La nouvelle méthode, que les chercheurs appellent CT-SLEB, a utilisé une combinaison de techniques d’IA, notamment l’apprentissage automatique et la modélisation statistique bayésienne. En plus de la base de données 23andMe, les chercheurs ont « formé » le CT-SLEB sur les données du Global Lipids Genetics Consortium, du programme de recherche All of Us des National Institutes of Health et de la biobanque britannique.
Les analyses comparatives de l’équipe de recherche ont montré que ces nouveaux modèles de notation des risques spécifiques à l’ascendance pour les populations non européennes surpassaient généralement les modèles standard de score de risque polygénique qui sont basés principalement sur des ensembles de données d’ascendance européenne, ou sont basés sur des ensembles de données d’ascendance non européennes plus petits. .

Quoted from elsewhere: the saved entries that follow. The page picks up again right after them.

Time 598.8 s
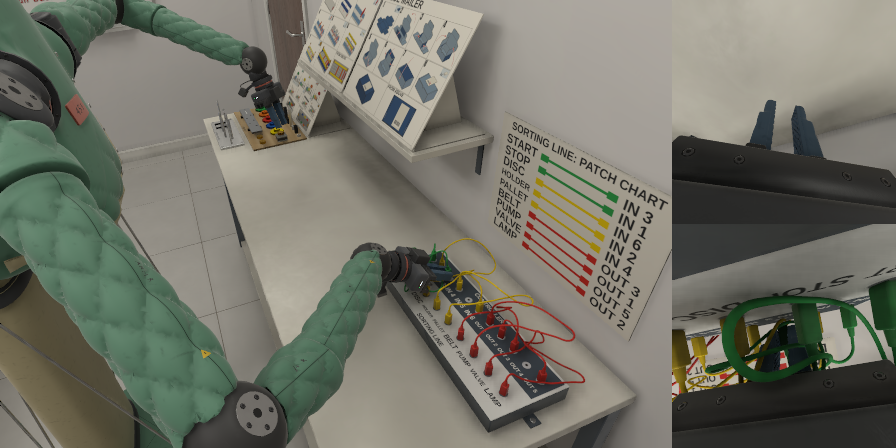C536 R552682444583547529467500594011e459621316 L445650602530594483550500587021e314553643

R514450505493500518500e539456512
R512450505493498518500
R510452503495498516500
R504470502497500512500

Les chercheurs ont également comparé le CT-SLEB à un certain nombre de méthodes alternatives. Ils ont découvert que la méthode proposée est particulièrement utile pour améliorer les scores de risque génétique dans les populations d’ascendance africaine, où la précision des scores est généralement la plus faible. L’équipe a également découvert que CT-SLEB est beaucoup plus rapide sur le plan informatique que ses concurrents les plus proches et pourrait donc permettre d’analyser un nombre beaucoup plus grand de variantes d’ADN et un plus grand nombre de populations.
L’équipe travaille désormais avec des méthodes plus avancées, encore plus performantes mais toujours rapides en termes de calcul, explique Chatterjee.

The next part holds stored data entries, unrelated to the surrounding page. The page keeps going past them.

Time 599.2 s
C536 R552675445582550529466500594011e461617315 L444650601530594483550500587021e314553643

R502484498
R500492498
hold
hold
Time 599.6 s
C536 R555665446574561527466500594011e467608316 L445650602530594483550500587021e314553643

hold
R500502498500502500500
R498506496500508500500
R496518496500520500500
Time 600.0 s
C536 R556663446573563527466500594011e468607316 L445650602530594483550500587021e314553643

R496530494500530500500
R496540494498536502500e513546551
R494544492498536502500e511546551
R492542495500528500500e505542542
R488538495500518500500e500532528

Il souligne également que, comme l’ont montré les calculs de l’équipe dans l’étude, disposer de modèles de scores de risque polygéniques qui fonctionnent aussi bien dans les populations d’ascendance non européenne que dans les populations d’ascendance européenne nécessitera davantage d’études d’association à l’échelle du génome dans les populations d’ascendance non européenne.

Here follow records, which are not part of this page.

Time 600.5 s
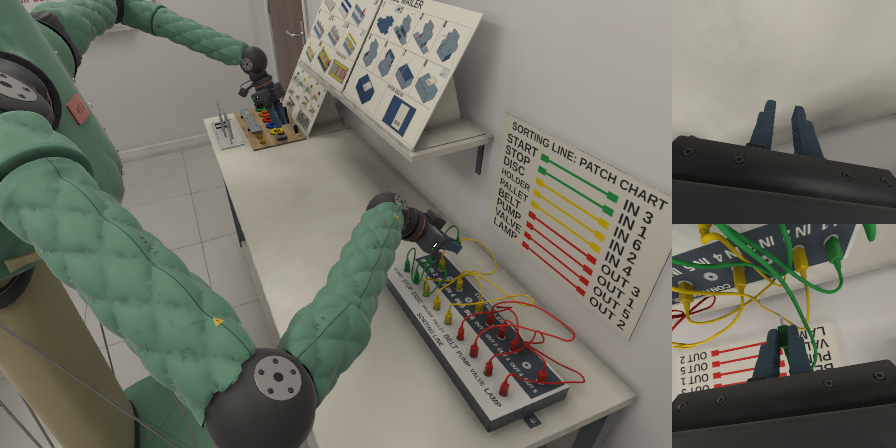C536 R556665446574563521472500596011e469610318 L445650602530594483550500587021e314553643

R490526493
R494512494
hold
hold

« Beaucoup de gens pensent que l’apprentissage automatique et l’IA peuvent faire de la magie, mais sans de grandes études bien conçues, les algorithmes ne seront pas aussi utiles », déclare Chatterjee.
L’auteur principal de l’article est Haoyu Zhang, PhD, qui était doctorant à l’école Bloomberg au moment du début de l’étude et est actuellement chercheur à l’Institut national du cancer. Les chercheurs de 23andMe ont contribué au développement de la nouvelle méthode et à l’analyse des données. Le code CT-SLEB est accessible au public via GitHub. La section sur la disponibilité du code dans le document comprend un lien vers GitHub qui inclut le code CT-SLEB.
« Une nouvelle méthode de prédiction polygénique multi-ascendante améliore les performances dans diverses populations » a été co-écrit par Haoyu Zhang, Jianan Zhan, Jin Jin, Jingning Zhang, Wenxuan Lu, Ruzhang Zhao, Thomas Ahearn, Zhi Yu, Jared O’Connell, Yunxuan Jiang , Tony Chen, Dayne Okuhara, équipe de recherche 23andMe, Montserrat Garcia-Closas, Xihong Lin, Bertram Koelsch et Nilanjan Chatterjee.
Le financement a été fourni par les National Institutes of Health (K99 CA256513-01, R00 HG012223, 5T32HL007604-37, R35-CA197449, U19-CA203654, R01-HL163560, U01-HG009088, U01-HG012064, R01 HG0. 10480-01 et U01HG011724).